I am a big fan of Stephen Pinker. The Canadian linguist/thinker first came to my attention years ago when I was a lot more into languages and linguistics (I taught undergraduate linguistics at Carleton University in Ottawa for 15 years). He came up with some truly fascinating ideas about language and how it functions (you really should read his 1994 book The Language Instinct).

But as this is a blog about terrorism I want to focus on another of his works. In 2011 he penned The Better Angels of our Nature: Why violence has declined, a masterful 800-page whopper that shows quite convincingly, at least in my view, that if you go back into the mists of human history and end up at the present you will see that we have collectively become much less violent over the millennia. You read that right: LESS violent, not MORE.

This is all counterintuitive I imagine for most people. After all, we read constantly about wars and killings and terrorism and other such forms of depravity visited by one group of humans and another. We also know the old journalistic adage “if it bleeds, it leads”. No one reads news stories headlined ‘Cat has kittens’.

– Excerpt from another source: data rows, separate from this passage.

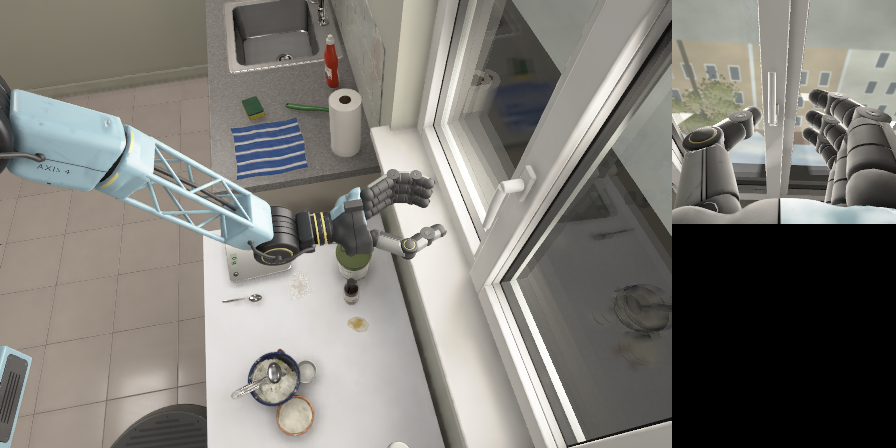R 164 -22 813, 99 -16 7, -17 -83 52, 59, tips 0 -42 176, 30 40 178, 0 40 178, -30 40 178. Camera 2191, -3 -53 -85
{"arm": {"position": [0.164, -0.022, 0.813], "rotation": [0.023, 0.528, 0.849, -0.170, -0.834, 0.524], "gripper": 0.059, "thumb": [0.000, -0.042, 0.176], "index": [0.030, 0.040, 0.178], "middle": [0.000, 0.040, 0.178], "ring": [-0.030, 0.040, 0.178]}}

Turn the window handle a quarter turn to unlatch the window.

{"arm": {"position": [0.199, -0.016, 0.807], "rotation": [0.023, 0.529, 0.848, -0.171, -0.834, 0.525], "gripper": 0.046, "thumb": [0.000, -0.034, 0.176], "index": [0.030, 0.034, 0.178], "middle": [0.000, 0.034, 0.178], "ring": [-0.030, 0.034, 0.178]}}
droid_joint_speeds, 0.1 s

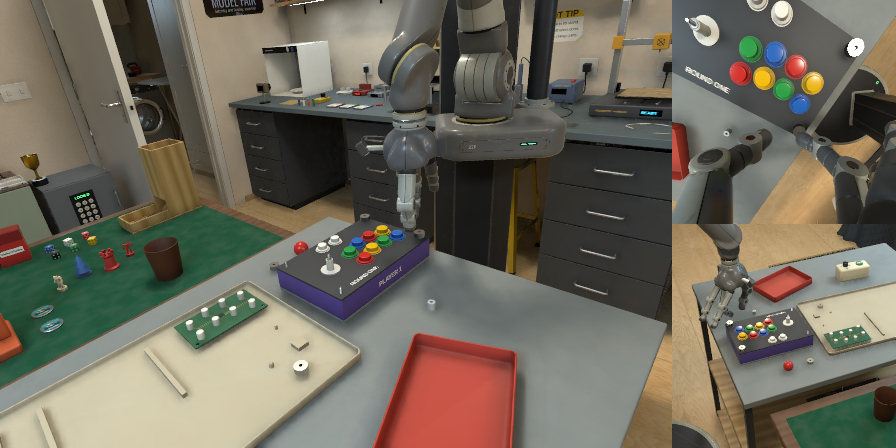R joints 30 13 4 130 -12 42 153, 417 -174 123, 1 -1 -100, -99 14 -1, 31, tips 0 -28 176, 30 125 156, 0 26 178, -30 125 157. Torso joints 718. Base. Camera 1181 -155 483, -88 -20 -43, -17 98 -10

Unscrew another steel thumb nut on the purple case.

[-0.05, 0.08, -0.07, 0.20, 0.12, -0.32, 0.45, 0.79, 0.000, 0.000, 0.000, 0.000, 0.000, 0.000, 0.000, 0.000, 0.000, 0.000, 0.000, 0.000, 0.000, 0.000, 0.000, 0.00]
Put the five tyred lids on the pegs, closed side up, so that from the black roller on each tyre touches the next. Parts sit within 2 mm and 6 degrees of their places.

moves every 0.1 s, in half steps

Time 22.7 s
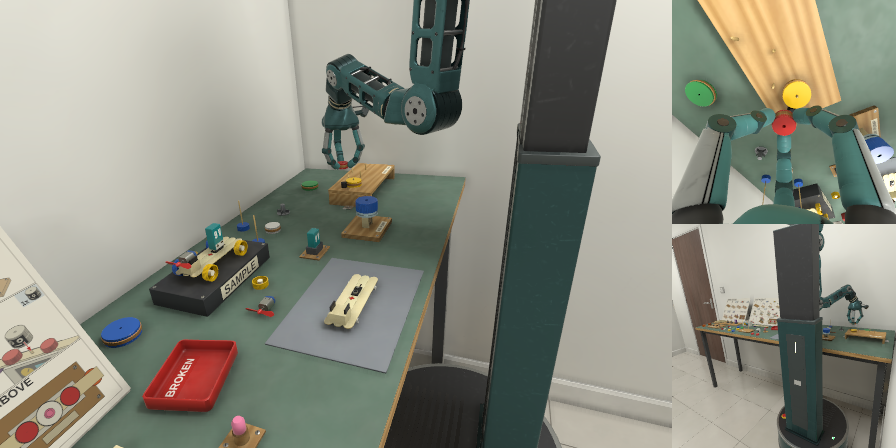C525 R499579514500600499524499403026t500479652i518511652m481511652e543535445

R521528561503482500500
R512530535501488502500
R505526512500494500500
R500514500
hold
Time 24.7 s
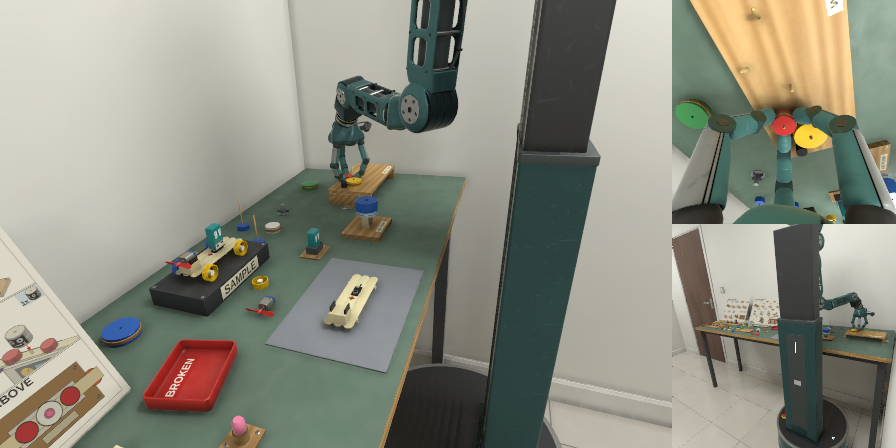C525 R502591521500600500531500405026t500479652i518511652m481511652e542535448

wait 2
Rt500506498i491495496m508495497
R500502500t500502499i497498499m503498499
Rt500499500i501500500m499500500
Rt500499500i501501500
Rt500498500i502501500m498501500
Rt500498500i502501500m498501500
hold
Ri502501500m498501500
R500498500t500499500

And yet it appears that if you actually look at data, real data, violence is on the descendant. Note that I am not saying it is gone, but just that on a proportionate level it has declined over time. We humans don’t tend to massacre others nearly as often as we did, as bones discovered recently in Spain seem to suggest.

No matter how often we come across stories like this one out of France, which demonstrates that crime rates are stabilising if not falling, we believe the opposite. Part of this is probably political in nature and part of it is human nature: we probably tend to see the worst in each other. But the facts are what the facts are.

The same applies to terrorism.

As the comprehensive Global Terrorism Index for 2019 showed, deaths from terrorism have been declining since a peak in 2014. Yes, there are regional variations and some countries (like Afghanistan) are moving in the opposite direction, but the overall pattern is positive. No, terrorism has not been ‘defeated’ and never will since no one can defeat a common noun, but it is on the wane.

It would be best to keep this in mind when we look at the ‘resurgence’ of Islamic State (ISIS), Al Qaeda (AQ) and other jihadi groups and wring our hands over the ‘rise’ of far right violence. Even if we see momentary spikes in attacks here and there it is more likely that the downward trend should continue.

But, as they say, ‘past performance is not indicative of future results’. I would be both naive and foolish to think this cannot all go south on us again. That is why we need both to be vigilant in identifying terrorists before they act and interdicting their acts of violence and identifying those at risk of radicalisation and getting them off the ‘pathway’ before it is too late (NB the former is much easier than the latter IMHO).

Terrorism will always be with us, alas, but that does not mean we have to see it as bigger than it really is. One of the goals of terrorists and terrorist groups is to scare us: let’s not do that to ourselves and hence do that job for them.

By Phil Gurski

Phil Gurski is the President and CEO of Borealis Threat and Risk Consulting Ltd. Phil is a 32-year veteran of CSE and CSIS and the author of six books on terrorism.